А потом, как раз в самый подходящий момент, вошел вестовой.

– Сэр, палубный офицер докладывает, что в перископ они видят землю.

Я смотрел на Снэпа и молча ждал ответа.

– Нет, сэр! – воскликнул он горячо. – Это не может быть земля!

– Вероятно, это мираж, – сказал я непринужденно. – Давай пойдем взглянем.

Я встал и медленно направился в боевую рубку. Снэпу до смерти хотелось попасть туда первым, но ему пришлось пропустить меня вперед. В боевую рубку я первым прошел вверх через люк и направился к перископу. Мы были на поверхности, но перископ давал нам гораздо лучшее поле зрения, чем с мостика.

Поднимаясь по лестнице, мы слышали, как рулевой говорил:

– Приготовиться… дайте пеленг… – и выкрикивал пеленг.

Другой рулевой озабоченно записывал его.

– Дай посмотрю, – сказал я и примерно в течение минуты стоял у перископа.

– Ей-богу, ты прав, – сказал я наконец. – Это земля, Фил, посмотри-ка.

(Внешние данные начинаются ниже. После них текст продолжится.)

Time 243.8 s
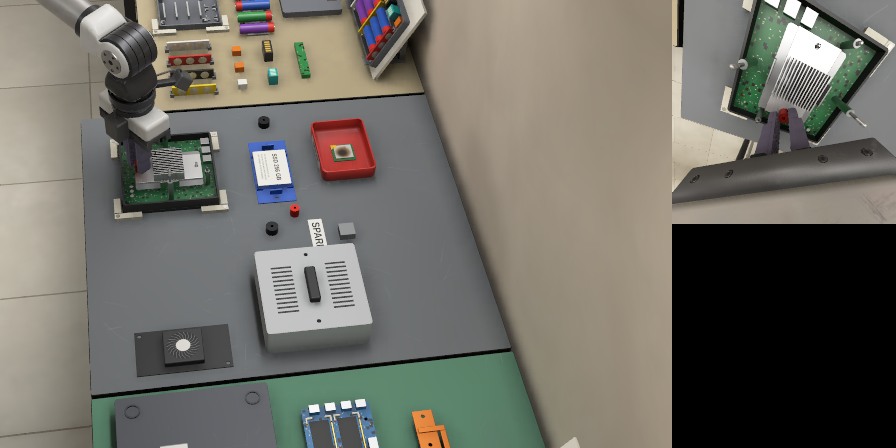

Старпом подошел к перископу.

– Дайте мне посмотреть, – попросил Снэп со все возрастающим беспокойством в голосе.

– Нет, погоди минутку, Снэп, – сказал Фил. – Командир, это поразительно. Похоже на что-то вроде здания на побережье. Посмотри туда!

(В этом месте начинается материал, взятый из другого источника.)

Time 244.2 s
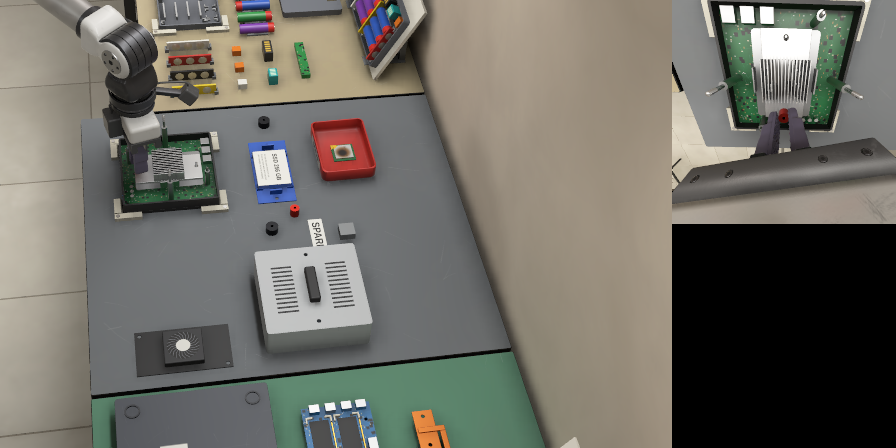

Я посмотрел и согласился, а затем сообщил, что видны дома, и передал перископ Филу, который тоже увидел дома. Отчаянные просьбы Снэпа взглянуть становились просто душераздирающими.

– Снэп, – спросил Фил строго, – что это может быть за место?

– Этого не может быть! – воскликнул он. – Это мираж!

– Ладно, – сказал я, – до тех пор, пока мы не выясним, где находимся, нам лучше погрузиться. Снэп, как полагаешь, не следует ли нам произвести замер глубины лотом?

– Разогреть эхолот! – трагически простонал Снэп. – Произвести замер глубины!

Голос из боевой рубки прозвучал как приговор:

– Три сажени.

– Командир! – позвал сигнальщик с мостика. – Мы уже отсюда видим землю!

Бедный Снэп бросился через люк наверх, в шоке оглядел огромные морские просторы вокруг. Только благодаря железной дисциплине на флоте он никого не убил голыми руками.

Мы чуть было не использовали нашу последнюю торпеду в нескольких милях от залива Эксмут.

Радар показал контакт с судном, о котором нам не докладывали. Яркая луна только всходила, и на горизонте мы видели неясное пятно. Мы начали его преследовать и послали донесение в Перт, запрашивая, есть ли в этом районе какие-нибудь наши суда. Тут же был получен отрицательный ответ.